I would say it is useful in the same way that Newtonian physics is useful. If we are being very fussy, Newtonian physics is just an approximation of relativity and only accurate for situations where nothing is moving and maybe not even then, but it is still useful for everyday calculations. Einstein used the equivalence principle as a guiding light in formulating GR. He knew if he was on the right tracks that, the equations of GR should reduce to those of SR, in a local (enough) region, just as should reduce to Newtonian physics in the weak field limit. I tend to agree that many popular descriptions over emphasize the equivalence aspect and under emphasize the limitations. Something that might be worth investigating further in your studies, is that the "local" aspect applies to space and time.

5. May 25, 2012

### yuiop

Just curious how a uniform gravitational field is defined. Is it one where the proper acceleration is the same at any height?

6. May 25, 2012

### EskWIRED

Thanks guys.

7. May 25, 2012

### bahamagreen

Einstein, Minkowski, et al define "local" to mean infinity close, the distance radius from a point being "local" when that radius is infinitely small, approaching zero.

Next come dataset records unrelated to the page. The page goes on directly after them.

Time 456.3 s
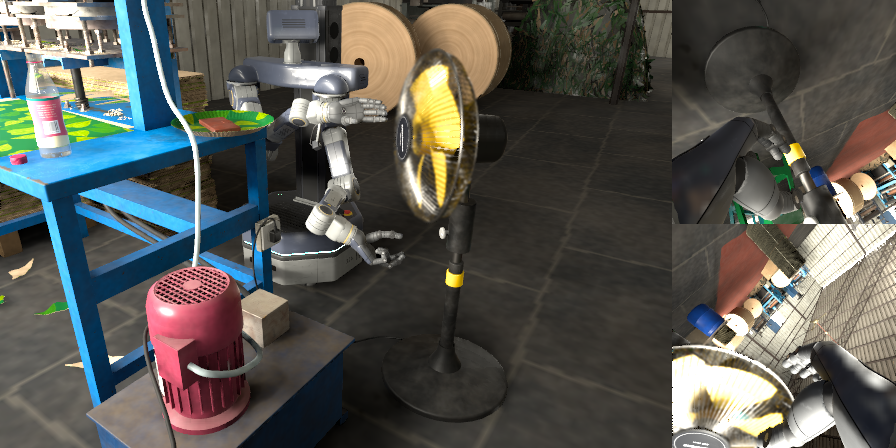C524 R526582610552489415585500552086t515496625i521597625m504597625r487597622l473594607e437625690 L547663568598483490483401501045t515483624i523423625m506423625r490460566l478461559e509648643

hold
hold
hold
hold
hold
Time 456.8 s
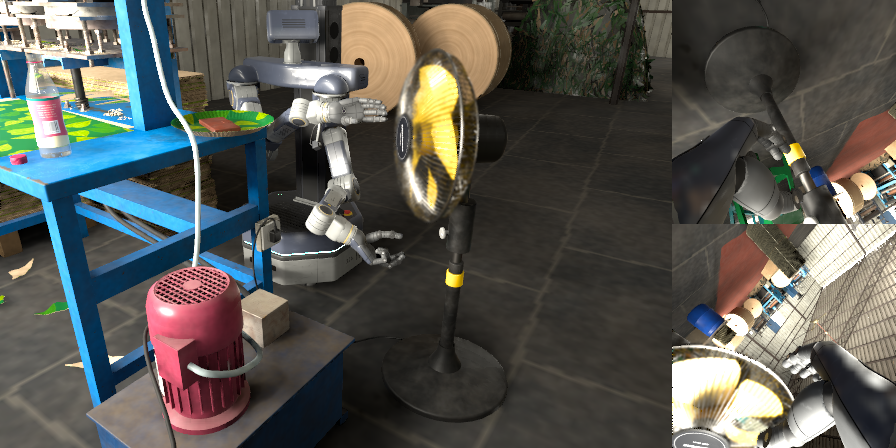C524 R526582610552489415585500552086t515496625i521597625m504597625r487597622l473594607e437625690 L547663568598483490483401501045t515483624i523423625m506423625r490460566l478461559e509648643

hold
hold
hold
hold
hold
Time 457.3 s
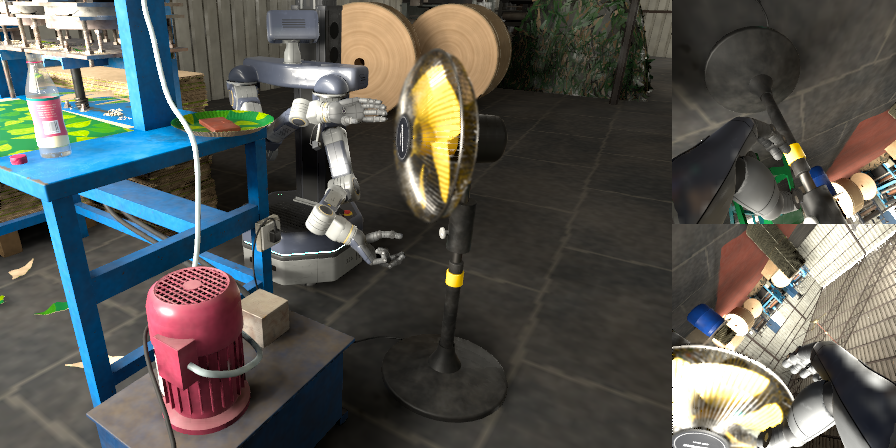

It makes the math work, but "local" becomes smaller than any discernible measure, smaller than atoms, smaller than the Planck length, smaller than super strings... infinitely so. For practical purposes there is no "local", for theoretical mathematical purposes, there is, but it is infinity small.

8. May 25, 2012

### yuiop

Can we not use a definition of local "for practical purposes" that is based on an acceptable margin of error? For example if we decide to define local as the region within which SR calculations are accurate to within 0.1% then this "local region" would be quite large in a weak field, but significantly smaller in a strong field. Would that work?

By analogy, a Newtonian calculation is in error for any any non zero velocity, but for practical purposes the margin of error in most everyday situations is so small, especially when the practical limitations of measuring equipment is taken into account, that the errors are negligible?

9. May 25, 2012

### Staff: Mentor

This is not the correct definition of "local" for the purpose that we're using the term here. The correct definition is that a "local" region of spacetime is a region centered on some particular event of interest, which is small enough that it can be considered flat to within the desired accuracy--i.e., within the local region, the effects of curvature are too small to measure at the desired accuracy. Tidal effects are effects of curvature, and so, as HallsOfIvy said, they are not local; they are not measurable in a local region of spacetime.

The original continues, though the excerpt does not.